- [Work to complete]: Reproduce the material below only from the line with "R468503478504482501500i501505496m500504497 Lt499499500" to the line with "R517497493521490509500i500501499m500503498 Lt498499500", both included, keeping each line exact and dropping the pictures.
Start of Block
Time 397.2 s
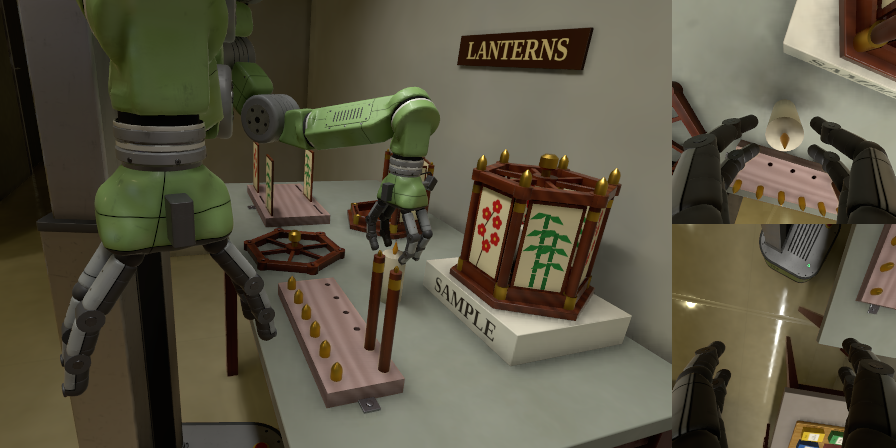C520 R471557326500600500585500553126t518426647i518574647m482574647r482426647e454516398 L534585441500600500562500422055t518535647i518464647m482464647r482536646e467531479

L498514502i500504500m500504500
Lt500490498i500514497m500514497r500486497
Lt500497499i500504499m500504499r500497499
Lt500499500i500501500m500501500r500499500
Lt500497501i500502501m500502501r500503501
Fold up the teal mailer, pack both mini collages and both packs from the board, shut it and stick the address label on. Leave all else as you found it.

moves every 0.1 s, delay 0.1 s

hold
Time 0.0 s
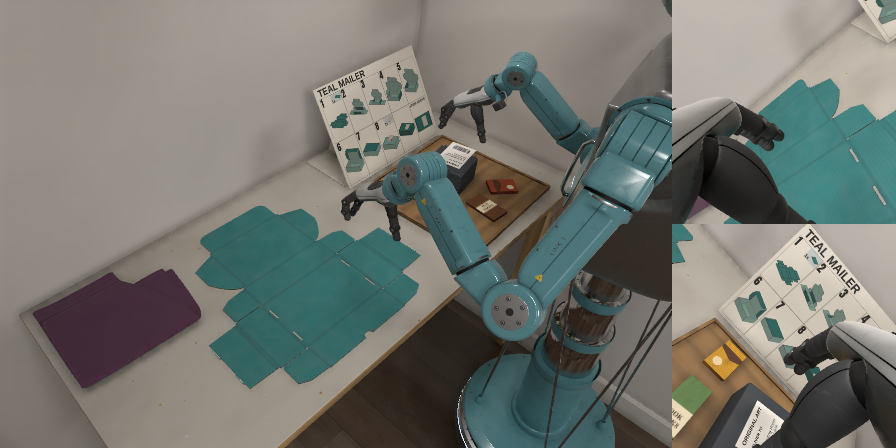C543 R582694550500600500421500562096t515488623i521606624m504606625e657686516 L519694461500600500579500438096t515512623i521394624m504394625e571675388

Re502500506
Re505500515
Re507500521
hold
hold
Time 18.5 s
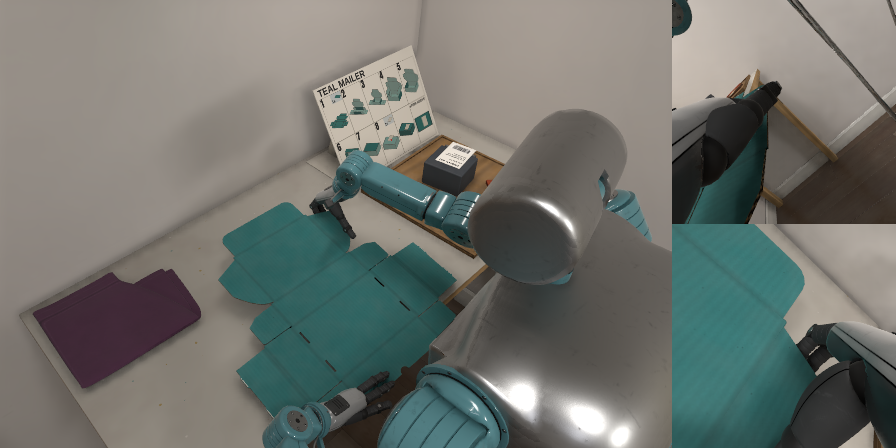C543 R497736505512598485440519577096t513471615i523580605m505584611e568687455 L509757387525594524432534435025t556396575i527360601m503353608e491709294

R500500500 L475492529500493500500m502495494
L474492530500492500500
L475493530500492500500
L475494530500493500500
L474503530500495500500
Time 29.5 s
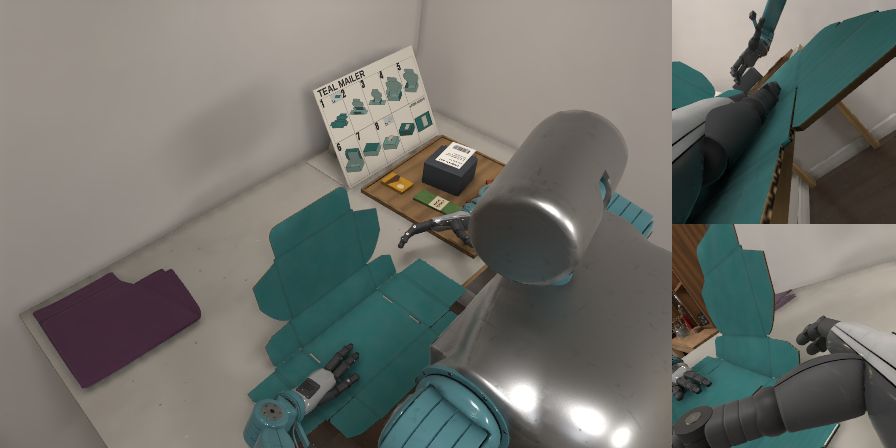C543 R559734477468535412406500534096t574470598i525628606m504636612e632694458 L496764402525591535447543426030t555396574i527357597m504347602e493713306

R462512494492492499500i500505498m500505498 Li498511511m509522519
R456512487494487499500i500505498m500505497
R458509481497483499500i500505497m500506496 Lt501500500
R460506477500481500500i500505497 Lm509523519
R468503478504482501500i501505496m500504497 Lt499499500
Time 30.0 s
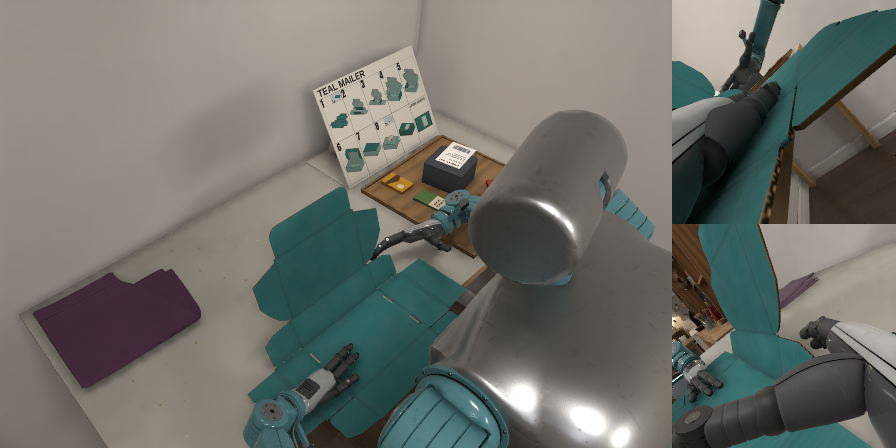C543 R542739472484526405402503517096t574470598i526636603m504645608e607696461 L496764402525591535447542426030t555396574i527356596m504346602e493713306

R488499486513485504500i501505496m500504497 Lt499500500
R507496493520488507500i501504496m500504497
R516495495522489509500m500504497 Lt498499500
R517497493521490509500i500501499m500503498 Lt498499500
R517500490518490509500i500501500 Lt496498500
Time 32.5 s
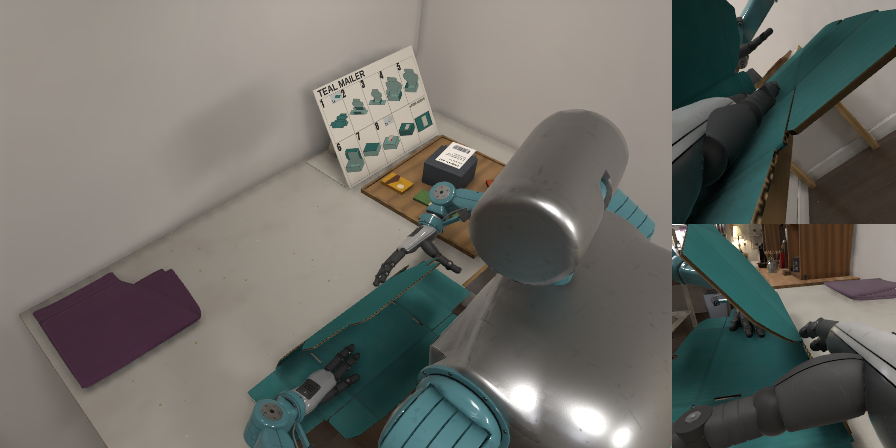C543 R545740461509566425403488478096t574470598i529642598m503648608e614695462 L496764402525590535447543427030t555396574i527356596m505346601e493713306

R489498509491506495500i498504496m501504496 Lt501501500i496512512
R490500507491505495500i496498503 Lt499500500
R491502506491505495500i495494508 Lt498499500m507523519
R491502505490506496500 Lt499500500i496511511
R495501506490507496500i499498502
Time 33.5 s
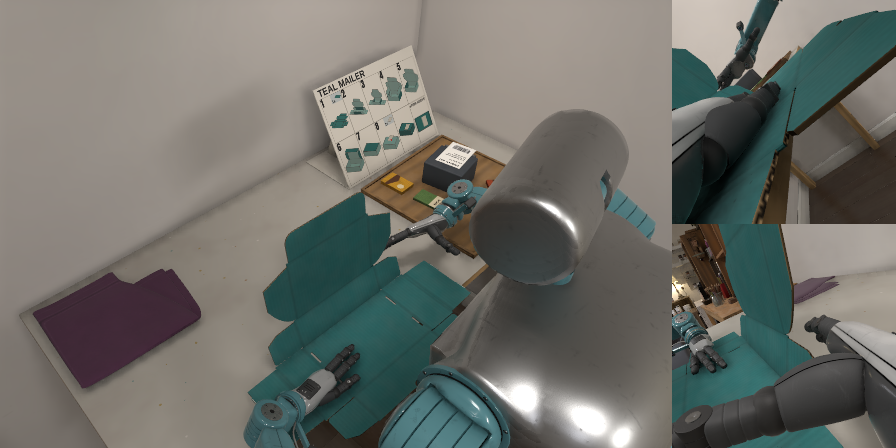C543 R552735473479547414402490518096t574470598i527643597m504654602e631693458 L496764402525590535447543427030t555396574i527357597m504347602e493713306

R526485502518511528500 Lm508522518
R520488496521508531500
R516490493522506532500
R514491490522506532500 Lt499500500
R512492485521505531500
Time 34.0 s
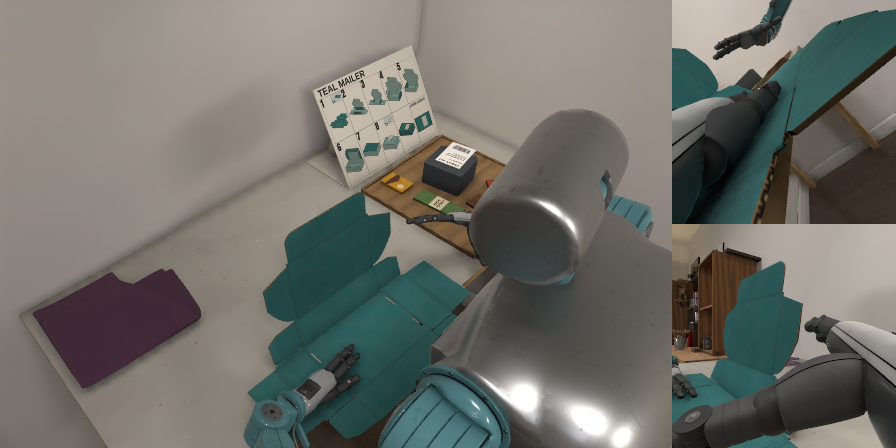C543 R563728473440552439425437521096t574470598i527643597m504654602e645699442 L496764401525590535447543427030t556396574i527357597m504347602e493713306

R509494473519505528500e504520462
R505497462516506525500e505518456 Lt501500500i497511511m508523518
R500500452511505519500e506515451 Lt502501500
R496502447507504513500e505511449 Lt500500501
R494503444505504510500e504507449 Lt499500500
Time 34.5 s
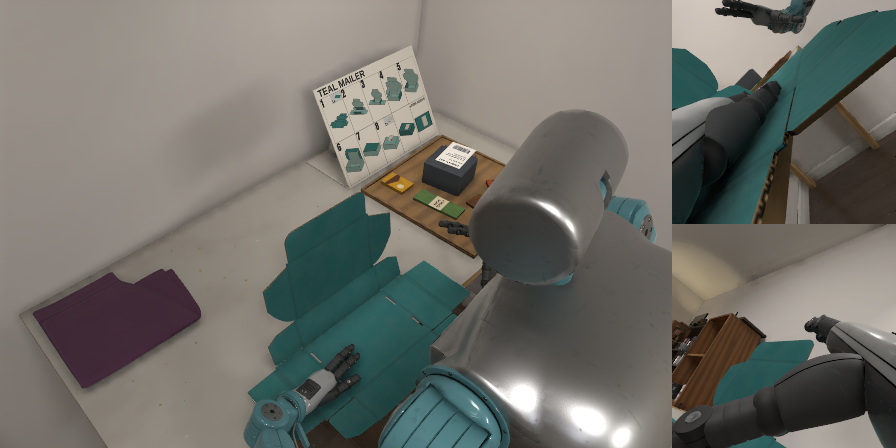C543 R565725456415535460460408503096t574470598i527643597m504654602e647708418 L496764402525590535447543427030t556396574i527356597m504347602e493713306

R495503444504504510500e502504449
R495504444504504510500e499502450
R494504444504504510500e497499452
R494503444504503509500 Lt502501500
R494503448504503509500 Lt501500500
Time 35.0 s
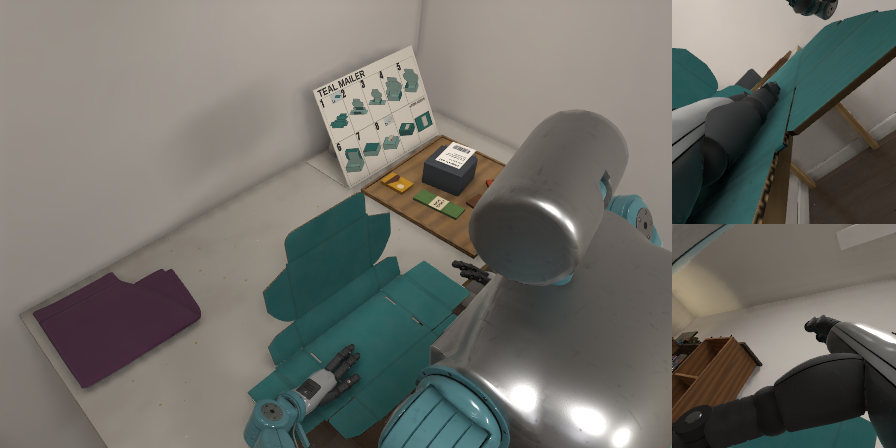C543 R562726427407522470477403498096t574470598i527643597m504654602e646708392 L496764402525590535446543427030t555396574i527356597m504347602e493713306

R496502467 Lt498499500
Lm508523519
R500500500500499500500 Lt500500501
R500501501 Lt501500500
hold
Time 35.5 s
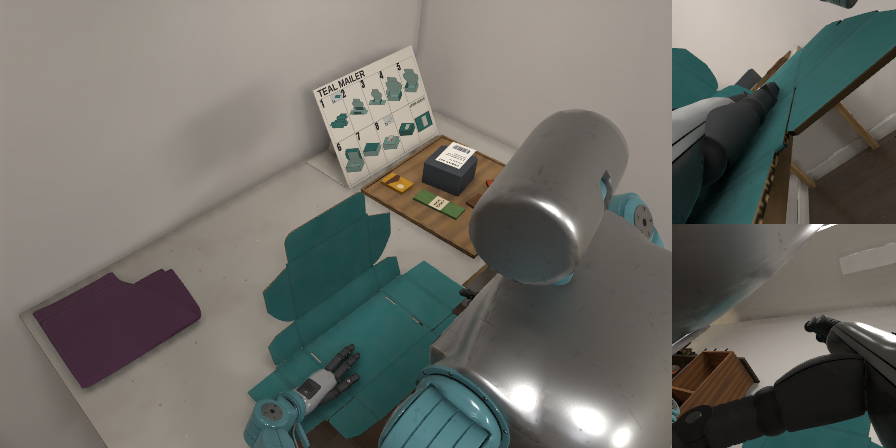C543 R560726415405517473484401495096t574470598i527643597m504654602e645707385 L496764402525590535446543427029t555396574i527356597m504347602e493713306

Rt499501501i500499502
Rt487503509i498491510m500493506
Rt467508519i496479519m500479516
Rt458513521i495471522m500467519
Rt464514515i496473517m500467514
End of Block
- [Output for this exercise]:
R468503478504482501500i501505496m500504497 Lt499499500
Time 30.0 s
C543 R542739472484526405402503517096t574470598i526636603m504645608e607696461 L496764402525591535447542426030t555396574i527356596m504346602e493713306

R488499486513485504500i501505496m500504497 Lt499500500
R507496493520488507500i501504496m500504497
R516495495522489509500m500504497 Lt498499500
R517497493521490509500i500501499m500503498 Lt498499500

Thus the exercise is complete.